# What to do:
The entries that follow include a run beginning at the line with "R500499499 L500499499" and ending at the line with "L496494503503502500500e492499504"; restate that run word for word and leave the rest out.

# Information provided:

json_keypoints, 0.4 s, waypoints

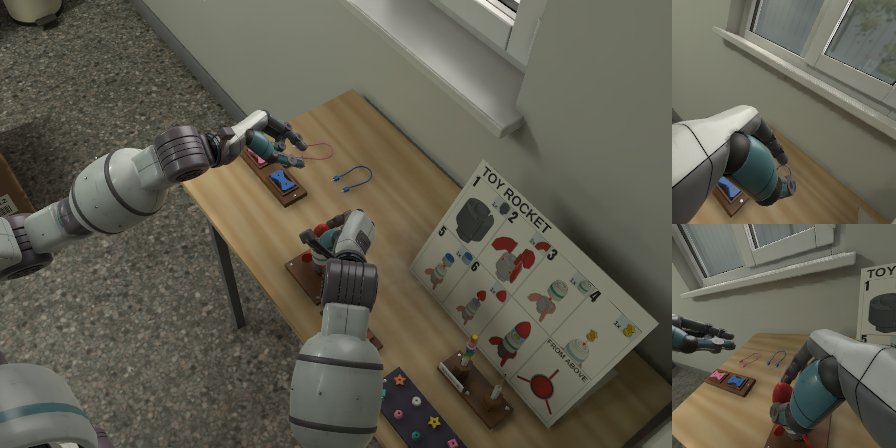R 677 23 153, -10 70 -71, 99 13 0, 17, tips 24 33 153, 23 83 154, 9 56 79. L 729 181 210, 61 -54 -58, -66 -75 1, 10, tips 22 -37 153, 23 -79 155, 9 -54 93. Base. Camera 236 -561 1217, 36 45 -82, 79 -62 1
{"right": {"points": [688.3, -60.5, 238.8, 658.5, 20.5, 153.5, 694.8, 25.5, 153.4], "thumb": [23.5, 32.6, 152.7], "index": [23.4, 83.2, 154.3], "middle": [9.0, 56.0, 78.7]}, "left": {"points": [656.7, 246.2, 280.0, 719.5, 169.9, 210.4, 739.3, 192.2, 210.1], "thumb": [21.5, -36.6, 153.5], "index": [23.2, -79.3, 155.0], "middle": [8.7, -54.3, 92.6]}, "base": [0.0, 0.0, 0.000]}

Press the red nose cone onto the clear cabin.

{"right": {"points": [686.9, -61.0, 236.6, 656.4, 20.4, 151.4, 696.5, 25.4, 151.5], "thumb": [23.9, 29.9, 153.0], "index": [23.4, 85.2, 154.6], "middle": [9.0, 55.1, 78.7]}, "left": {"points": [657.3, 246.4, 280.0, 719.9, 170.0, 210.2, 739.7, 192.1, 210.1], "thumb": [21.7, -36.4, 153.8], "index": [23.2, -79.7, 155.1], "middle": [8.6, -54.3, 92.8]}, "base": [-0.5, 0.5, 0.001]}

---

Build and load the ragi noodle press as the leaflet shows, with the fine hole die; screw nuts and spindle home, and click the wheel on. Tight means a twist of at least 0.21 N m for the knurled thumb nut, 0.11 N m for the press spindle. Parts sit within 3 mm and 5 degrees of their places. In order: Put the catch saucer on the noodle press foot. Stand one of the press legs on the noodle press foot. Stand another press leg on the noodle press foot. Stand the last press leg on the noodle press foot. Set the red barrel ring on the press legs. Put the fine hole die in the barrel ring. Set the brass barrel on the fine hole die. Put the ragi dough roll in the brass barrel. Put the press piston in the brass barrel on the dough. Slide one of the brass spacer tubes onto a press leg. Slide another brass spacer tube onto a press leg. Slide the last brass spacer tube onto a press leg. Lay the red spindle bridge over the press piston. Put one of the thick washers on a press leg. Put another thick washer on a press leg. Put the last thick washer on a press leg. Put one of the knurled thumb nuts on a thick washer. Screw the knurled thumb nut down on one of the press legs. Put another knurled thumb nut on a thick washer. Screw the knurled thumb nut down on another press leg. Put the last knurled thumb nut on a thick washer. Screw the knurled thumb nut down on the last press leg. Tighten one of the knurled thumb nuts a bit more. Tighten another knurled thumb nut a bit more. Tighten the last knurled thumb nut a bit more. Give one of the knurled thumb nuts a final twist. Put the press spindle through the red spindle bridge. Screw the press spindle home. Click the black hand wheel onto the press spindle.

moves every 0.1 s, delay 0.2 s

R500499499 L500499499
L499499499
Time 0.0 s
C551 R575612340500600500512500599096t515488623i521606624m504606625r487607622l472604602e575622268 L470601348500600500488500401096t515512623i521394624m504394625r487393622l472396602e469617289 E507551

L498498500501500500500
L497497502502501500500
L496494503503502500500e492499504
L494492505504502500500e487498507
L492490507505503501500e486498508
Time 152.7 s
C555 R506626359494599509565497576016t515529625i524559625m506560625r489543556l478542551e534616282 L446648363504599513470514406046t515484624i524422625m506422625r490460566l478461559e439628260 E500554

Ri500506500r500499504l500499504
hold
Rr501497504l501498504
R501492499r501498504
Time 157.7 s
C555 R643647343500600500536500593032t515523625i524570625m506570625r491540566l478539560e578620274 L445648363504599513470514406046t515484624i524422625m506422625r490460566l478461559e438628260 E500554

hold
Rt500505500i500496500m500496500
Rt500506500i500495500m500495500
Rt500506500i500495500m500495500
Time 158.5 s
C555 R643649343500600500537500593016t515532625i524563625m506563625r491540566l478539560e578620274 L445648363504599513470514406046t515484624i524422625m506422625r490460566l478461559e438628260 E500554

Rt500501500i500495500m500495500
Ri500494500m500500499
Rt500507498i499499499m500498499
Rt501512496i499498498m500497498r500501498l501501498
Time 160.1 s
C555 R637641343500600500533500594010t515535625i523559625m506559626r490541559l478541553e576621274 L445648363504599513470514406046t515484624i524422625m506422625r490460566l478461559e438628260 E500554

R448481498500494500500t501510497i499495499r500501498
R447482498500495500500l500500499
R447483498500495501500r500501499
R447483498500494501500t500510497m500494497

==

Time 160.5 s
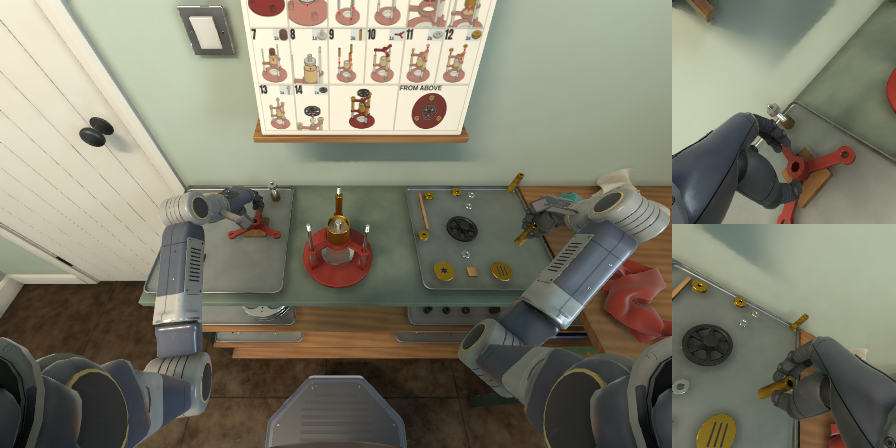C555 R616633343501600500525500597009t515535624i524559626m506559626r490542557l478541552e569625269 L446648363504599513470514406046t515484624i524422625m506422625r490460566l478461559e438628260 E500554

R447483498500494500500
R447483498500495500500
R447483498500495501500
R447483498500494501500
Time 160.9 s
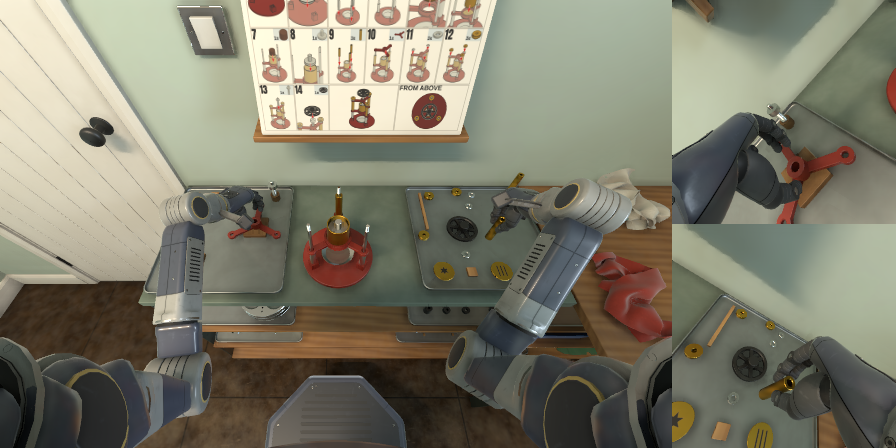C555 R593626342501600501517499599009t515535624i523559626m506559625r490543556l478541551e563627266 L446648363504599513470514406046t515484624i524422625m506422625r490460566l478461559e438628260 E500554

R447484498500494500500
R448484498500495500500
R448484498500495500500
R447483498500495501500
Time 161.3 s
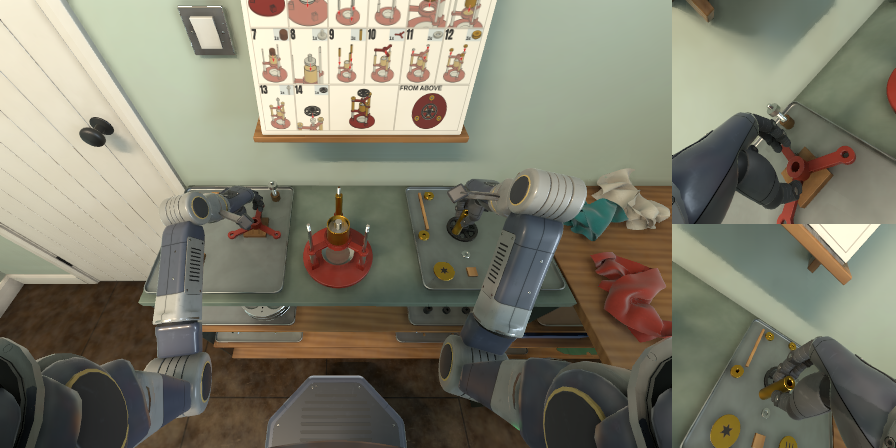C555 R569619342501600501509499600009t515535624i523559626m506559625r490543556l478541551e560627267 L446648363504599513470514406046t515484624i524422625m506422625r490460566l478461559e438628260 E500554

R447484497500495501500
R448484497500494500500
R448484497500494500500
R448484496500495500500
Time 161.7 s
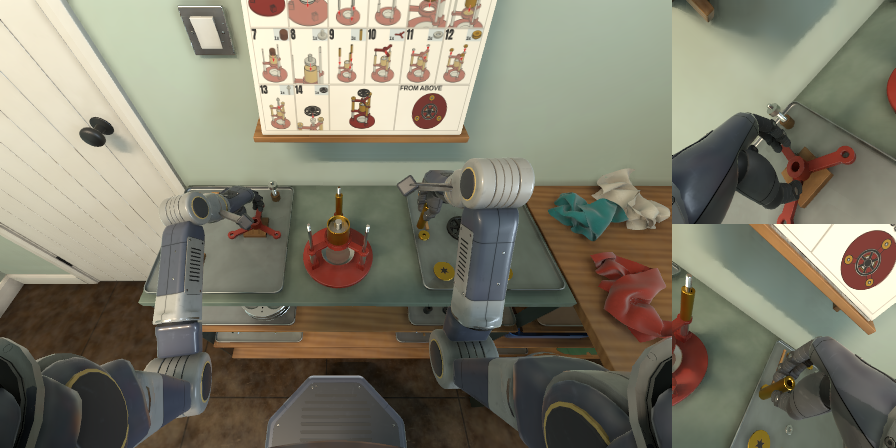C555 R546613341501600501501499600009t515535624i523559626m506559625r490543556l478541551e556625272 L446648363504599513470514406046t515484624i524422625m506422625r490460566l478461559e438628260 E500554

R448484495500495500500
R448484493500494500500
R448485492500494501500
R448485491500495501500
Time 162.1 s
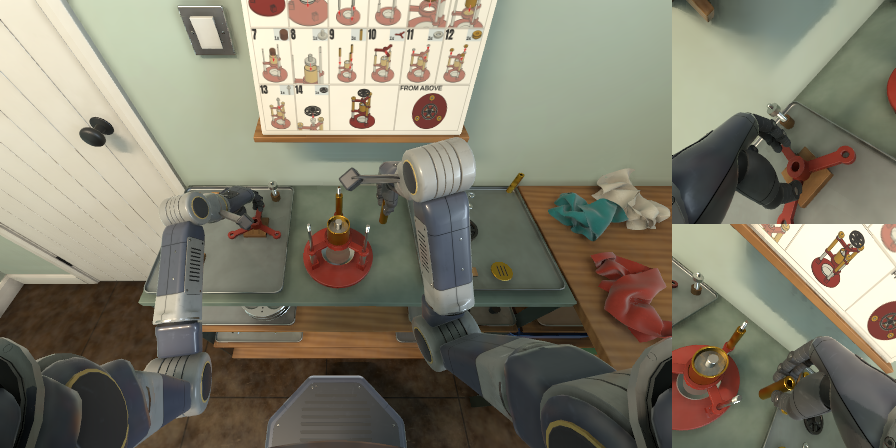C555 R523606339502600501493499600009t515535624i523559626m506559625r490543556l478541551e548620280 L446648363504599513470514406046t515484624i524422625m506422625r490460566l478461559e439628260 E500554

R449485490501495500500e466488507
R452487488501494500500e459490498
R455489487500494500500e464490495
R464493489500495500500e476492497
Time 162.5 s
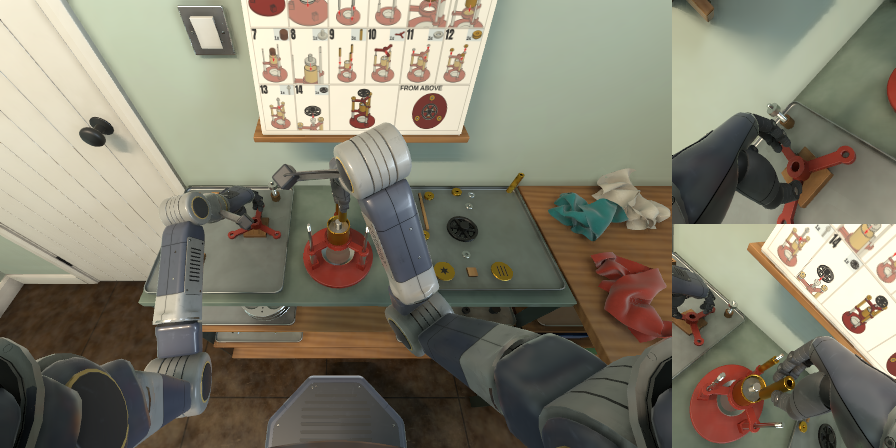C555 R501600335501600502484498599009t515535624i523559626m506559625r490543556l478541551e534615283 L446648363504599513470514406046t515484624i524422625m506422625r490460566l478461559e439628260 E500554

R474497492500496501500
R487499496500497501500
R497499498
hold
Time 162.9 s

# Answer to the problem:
R500499499 L500499499
L499499499
Time 0.0 s
C551 R575612340500600500512500599096t515488623i521606624m504606625r487607622l472604602e575622268 L470601348500600500488500401096t515512623i521394624m504394625r487393622l472396602e469617289 E507551

L498498500501500500500
L497497502502501500500
L496494503503502500500e492499504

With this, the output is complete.